O governo do presidente Luiz Inácio Lula da Silva (PT) decidiu adotar uma postura de muita cautela em relação ao desfile da escola de samba Acadêmicos de Niterói, que acontece neste domingo (15) no Rio de Janeiro. A agremiação vai homenagear o presidente com o enredo "Do Alto do Mulungu surge a esperança: Lula, o operário do Brasil", contando sua trajetória de vida.
Integrantes do Palácio do Planalto acompanham de perto a situação e perceberam que, nos últimos dias, o evento ganhou uma atenção redobrada, aumentando a necessidade de cuidado. Por isso, a comitiva que acompanhará o presidente Lula no camarote da Prefeitura do Rio de Janeiro, na Sapucaí, será menor do que o planejado inicialmente.
A primeira-dama, Janja da Silva, que participou do ensaio técnico da escola na semana passada, deve desfilar em um dos carros alegóricos. Entretanto, ministros que pensaram em participar da homenagem mudaram de ideia. A ministra da Igualdade Racial, Anielle Franco, que esteve no ensaio com Janja, optou por não desfilar. Já a ministra do Planejamento, Simone Tebet, que tinha presença confirmada no camarote com Lula até a manhã deste sábado (14), avisou que não irá mais.
Recomendações de ética e alertas da Justiça Eleitoral
A cautela do governo vem na esteira de orientações publicadas pela Comissão de Ética Pública da Presidência da República (CEP) na última sexta-feira (13). O grupo, responsável por dar direções éticas aos funcionários públicos e evitar conflitos de interesse, listou várias recomendações para o Carnaval deste ano. Entre elas:
- Não aceitar convites de empresas privadas que possam gerar conflito de interesse com a administração pública.
- Proibição de receber diárias e passagens para participar de eventos exclusivamente particulares.
- Obrigação de registrar todas as atividades institucionais no sistema e-Agendas.
As orientações também destacaram que, durante festas e eventos culturais, as autoridades não devem fazer declarações que pareçam propaganda eleitoral fora de época, ou seja, com pedidos de voto explícitos ou conteúdos que beneficiem um candidato.
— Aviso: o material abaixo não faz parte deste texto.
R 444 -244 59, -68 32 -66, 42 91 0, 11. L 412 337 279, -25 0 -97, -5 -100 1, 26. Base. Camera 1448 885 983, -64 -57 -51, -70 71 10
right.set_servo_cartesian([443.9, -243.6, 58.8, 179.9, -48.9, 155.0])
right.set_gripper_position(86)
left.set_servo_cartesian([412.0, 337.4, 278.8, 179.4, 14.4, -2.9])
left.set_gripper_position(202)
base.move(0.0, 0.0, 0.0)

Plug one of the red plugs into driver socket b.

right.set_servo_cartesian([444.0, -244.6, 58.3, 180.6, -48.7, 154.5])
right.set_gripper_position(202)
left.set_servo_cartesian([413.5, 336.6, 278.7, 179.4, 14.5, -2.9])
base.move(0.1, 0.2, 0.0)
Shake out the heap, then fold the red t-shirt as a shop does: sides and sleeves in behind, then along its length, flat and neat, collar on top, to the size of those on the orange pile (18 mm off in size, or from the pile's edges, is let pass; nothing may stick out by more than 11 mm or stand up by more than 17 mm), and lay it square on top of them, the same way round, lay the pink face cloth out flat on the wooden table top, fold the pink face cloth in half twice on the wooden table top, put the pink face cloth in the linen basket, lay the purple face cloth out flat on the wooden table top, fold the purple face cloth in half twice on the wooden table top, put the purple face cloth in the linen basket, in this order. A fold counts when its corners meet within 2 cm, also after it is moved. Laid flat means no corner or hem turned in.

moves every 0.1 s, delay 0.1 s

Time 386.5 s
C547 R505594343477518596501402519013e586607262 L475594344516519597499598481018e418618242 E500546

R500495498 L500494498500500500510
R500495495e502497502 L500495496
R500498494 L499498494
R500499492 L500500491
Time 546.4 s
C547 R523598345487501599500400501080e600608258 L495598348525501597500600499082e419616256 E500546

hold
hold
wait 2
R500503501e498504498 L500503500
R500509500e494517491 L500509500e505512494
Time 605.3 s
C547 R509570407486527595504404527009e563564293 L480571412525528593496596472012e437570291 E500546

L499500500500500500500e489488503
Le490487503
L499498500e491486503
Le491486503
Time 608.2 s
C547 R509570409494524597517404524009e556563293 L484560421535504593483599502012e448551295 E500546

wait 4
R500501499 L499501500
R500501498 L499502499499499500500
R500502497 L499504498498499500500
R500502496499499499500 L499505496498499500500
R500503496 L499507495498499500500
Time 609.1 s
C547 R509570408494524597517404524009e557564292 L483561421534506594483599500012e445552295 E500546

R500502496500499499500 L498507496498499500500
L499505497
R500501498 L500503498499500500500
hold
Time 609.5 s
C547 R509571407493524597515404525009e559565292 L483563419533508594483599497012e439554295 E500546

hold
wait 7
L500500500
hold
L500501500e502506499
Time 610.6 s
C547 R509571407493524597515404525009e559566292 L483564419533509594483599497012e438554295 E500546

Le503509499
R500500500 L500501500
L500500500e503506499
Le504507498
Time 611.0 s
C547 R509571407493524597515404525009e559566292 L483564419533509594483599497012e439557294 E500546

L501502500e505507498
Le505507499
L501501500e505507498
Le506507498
Essas regras foram divulgadas em uma nota oficial da Secretaria de Comunicação da Presidência (Secom), após consultas da Casa Civil, da Advocacia-Geral da União (AGU) e da própria Secom. A AGU, inclusive, já tinha feito uma recomendação informal aos ministros para que evitassem participar do desfile sobre Lula, buscando evitar confusão política e jurídica. Para membros do Executivo, a publicação das orientações formalizou o pedido de cautela do Planalto.
No entanto, na última quinta-feira (12), o Tribunal Superior Eleitoral (TSE) negou, sem exceção, dois pedidos urgentes feitos pelos partidos Novo e Missão contra Lula, o PT e a Acadêmicos de Niterói. As ações pediam para impedir o desfile, alegando que seria propaganda eleitoral antecipada.
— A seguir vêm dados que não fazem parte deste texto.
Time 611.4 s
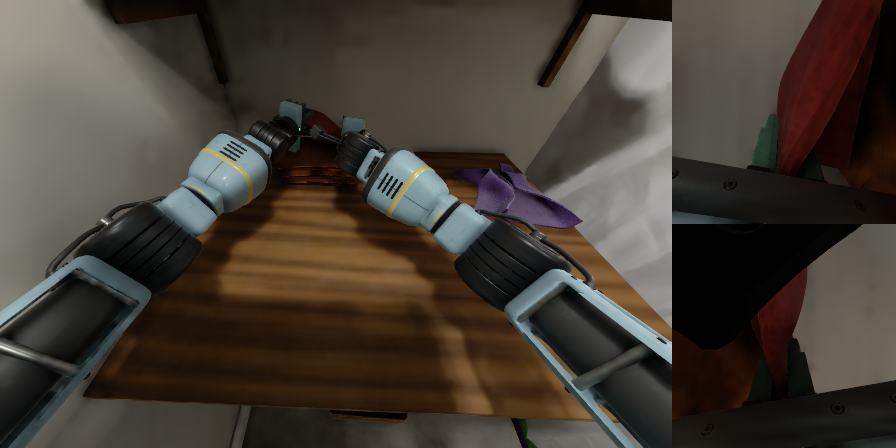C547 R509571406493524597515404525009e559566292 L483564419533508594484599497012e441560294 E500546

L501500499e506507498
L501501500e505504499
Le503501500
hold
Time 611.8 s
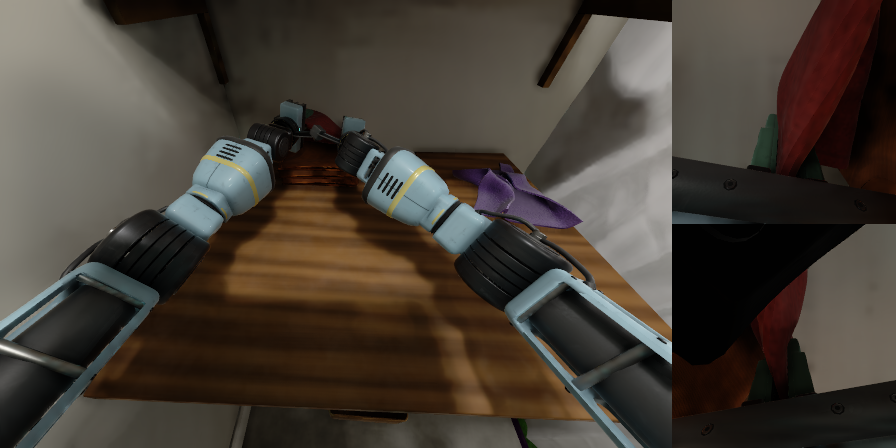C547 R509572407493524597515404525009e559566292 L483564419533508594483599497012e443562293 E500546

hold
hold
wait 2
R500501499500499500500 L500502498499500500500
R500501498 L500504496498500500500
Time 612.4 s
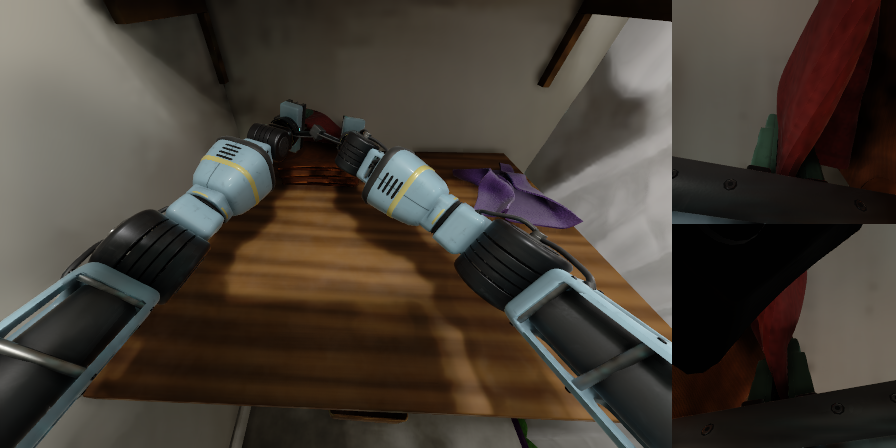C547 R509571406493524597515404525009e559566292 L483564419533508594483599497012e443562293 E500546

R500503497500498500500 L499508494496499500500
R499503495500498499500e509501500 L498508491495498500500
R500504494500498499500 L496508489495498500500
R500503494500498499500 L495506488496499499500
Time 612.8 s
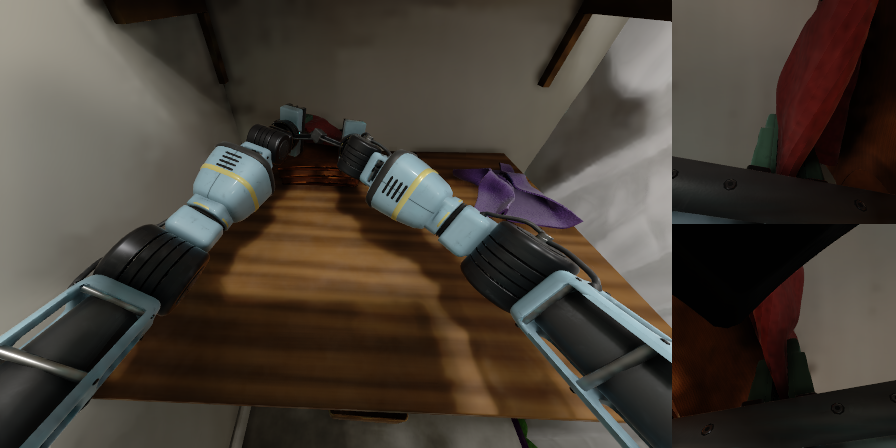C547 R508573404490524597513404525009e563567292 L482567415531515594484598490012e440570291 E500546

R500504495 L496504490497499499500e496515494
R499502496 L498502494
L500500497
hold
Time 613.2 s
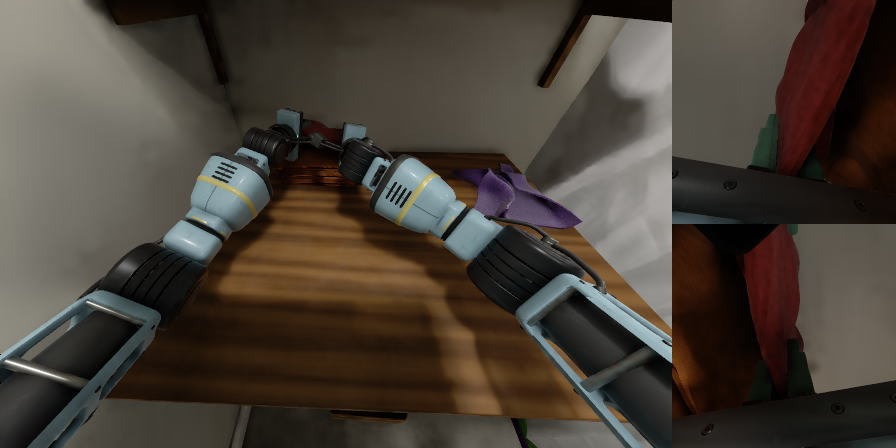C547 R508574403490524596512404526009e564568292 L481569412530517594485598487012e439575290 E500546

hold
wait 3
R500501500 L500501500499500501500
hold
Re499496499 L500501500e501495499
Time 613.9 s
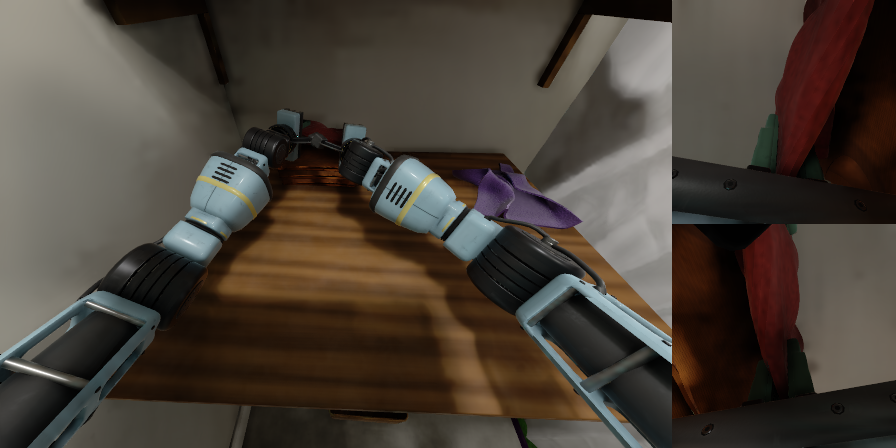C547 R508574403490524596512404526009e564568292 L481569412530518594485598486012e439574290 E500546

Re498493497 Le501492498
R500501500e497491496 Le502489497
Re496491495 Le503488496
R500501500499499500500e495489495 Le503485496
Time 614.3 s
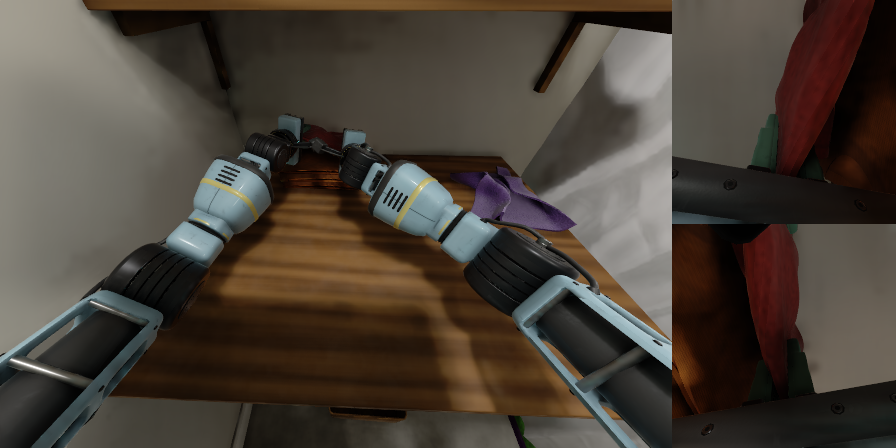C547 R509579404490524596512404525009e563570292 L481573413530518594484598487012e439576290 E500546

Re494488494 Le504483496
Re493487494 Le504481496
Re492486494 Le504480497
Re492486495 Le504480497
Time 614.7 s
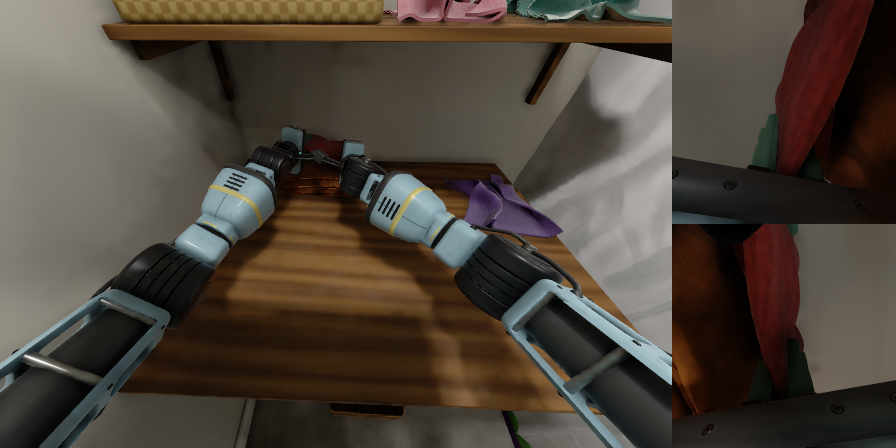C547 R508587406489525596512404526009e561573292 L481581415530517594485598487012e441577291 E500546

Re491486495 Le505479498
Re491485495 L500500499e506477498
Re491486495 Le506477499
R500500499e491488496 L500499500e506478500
A ministra Estela Aranha, relatora do caso, explicou que não dava para aceitar o pedido porque os fatos ainda não tinham acontecido. Mas ela avisou que isso não impede que a Justiça Eleitoral investigue possíveis exageros no futuro, como o uso indevido do poder político, econômico ou da mídia.
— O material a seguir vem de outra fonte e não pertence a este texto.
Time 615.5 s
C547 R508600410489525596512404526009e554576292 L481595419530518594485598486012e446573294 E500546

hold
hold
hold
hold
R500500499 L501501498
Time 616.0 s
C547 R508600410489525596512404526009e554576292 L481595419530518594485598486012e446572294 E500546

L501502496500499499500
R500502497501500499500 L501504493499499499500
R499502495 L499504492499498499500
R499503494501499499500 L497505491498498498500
“A Justiça Eleitoral não está dando salvo-conduto a quem quer que seja.”
A presidente do TSE, ministra Cármen Lúcia, reforçou em seu voto que a situação é como “areia movediça”.
“Quem entra, entra sem saber o final”, disse ela. “É vedada toda e qualquer censura. Sem se saber o que vai acontecer, não há dado objetivo do que a escola vai fazer, pode até última hora resolver não fazer. Estaríamos antecipando algo.”
A ministra também destacou que a “festa do Carnaval não pode ser fresta para ilícito eleitoral de ninguém”, alertando para o perigo de que “pessoas que já se declararam candidatos” transformem o ambiente em lugar de propaganda irregular.